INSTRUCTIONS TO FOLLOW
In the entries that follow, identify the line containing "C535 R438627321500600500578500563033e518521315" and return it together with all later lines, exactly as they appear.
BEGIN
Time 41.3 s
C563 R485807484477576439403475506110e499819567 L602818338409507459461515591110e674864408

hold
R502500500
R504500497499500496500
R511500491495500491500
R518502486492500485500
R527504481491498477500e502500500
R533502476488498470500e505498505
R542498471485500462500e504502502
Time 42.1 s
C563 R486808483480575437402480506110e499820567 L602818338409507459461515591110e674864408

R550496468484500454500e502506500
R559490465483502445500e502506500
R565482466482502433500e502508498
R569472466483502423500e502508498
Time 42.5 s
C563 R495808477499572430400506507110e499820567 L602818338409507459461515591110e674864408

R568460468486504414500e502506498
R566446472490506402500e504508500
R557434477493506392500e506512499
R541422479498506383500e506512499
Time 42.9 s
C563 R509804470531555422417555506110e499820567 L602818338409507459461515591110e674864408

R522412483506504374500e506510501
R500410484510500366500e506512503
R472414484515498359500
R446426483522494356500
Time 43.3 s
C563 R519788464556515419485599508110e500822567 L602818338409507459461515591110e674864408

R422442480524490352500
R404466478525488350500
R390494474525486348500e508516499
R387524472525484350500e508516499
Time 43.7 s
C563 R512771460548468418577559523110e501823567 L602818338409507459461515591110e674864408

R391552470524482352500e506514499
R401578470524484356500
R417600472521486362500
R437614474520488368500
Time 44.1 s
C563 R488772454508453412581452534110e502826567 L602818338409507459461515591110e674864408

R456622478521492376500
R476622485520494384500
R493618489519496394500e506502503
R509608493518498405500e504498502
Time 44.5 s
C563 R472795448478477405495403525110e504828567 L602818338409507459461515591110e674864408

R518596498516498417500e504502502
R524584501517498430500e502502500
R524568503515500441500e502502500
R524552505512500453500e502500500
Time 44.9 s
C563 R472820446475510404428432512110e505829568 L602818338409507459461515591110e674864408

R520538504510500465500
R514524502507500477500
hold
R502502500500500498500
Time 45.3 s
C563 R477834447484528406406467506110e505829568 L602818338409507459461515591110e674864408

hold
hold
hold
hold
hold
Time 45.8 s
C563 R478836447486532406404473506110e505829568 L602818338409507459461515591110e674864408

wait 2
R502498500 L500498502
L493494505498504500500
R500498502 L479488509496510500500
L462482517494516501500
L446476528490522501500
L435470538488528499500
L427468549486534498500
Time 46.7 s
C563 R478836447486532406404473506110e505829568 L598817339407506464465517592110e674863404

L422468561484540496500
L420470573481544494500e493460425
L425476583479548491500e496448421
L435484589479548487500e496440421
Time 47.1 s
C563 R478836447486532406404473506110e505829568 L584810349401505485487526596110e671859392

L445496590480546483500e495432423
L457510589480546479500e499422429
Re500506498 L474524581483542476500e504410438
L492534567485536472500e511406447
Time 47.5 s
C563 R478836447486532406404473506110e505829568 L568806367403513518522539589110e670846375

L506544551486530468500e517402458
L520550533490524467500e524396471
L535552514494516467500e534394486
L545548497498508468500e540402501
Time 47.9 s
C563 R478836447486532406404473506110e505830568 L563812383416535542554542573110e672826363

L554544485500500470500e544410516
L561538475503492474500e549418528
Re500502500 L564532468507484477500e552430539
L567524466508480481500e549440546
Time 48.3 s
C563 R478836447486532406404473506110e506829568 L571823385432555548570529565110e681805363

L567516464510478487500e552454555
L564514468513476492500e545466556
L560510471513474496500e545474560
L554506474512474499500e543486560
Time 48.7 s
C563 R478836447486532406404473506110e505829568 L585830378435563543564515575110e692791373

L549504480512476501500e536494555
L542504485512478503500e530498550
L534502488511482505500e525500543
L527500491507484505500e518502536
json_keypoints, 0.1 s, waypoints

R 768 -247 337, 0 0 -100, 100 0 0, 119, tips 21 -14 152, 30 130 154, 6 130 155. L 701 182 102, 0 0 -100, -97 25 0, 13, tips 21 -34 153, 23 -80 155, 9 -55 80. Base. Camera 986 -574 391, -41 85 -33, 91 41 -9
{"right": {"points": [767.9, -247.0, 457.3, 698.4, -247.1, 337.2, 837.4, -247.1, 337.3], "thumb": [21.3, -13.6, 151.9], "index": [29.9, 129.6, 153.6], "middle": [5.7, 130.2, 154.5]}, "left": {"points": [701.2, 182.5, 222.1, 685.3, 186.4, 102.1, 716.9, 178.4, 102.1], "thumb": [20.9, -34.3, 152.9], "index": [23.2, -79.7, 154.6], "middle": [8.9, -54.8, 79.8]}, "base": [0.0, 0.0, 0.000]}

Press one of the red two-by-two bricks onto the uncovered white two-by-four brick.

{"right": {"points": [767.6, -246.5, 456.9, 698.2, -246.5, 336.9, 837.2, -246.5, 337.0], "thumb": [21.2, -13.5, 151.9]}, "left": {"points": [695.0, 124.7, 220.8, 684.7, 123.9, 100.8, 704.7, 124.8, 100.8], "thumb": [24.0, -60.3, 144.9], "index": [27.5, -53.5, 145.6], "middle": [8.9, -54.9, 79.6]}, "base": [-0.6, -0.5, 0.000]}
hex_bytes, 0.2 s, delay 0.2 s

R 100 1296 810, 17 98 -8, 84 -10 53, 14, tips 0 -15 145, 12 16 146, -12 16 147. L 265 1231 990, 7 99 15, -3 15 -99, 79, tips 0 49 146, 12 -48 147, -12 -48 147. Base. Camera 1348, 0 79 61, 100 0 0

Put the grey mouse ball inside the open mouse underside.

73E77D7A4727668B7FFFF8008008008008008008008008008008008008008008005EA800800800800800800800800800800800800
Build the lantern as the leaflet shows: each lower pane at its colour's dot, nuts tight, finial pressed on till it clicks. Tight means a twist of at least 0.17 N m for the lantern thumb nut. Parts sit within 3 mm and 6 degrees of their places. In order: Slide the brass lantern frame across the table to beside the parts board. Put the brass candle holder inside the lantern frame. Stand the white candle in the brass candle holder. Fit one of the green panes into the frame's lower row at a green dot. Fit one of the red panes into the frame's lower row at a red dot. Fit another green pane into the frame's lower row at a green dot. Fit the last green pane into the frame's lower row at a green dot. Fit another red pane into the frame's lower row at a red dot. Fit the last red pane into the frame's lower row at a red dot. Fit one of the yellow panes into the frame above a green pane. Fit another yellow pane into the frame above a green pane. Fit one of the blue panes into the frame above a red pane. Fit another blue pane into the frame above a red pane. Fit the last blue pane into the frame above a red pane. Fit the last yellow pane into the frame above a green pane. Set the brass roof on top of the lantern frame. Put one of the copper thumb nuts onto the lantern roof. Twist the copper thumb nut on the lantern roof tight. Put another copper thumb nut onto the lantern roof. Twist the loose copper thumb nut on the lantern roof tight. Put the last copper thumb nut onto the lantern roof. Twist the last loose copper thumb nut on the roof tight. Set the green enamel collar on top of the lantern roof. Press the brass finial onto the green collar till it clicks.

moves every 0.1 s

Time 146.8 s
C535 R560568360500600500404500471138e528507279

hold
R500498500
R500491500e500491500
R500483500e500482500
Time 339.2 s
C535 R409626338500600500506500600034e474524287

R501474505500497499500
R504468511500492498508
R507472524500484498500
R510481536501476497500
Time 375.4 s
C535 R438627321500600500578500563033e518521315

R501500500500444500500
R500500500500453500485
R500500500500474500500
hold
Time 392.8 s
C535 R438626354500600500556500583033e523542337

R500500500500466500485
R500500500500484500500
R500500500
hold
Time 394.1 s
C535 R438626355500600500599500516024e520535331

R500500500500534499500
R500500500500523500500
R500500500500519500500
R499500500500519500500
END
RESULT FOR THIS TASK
C535 R438627321500600500578500563033e518521315

R501500500500444500500
R500500500500453500485
R500500500500474500500
hold
Time 392.8 s
C535 R438626354500600500556500583033e523542337

R500500500500466500485
R500500500500484500500
R500500500
hold
Time 394.1 s
C535 R438626355500600500599500516024e520535331

R500500500500534499500
R500500500500523500500
R500500500500519500500
R499500500500519500500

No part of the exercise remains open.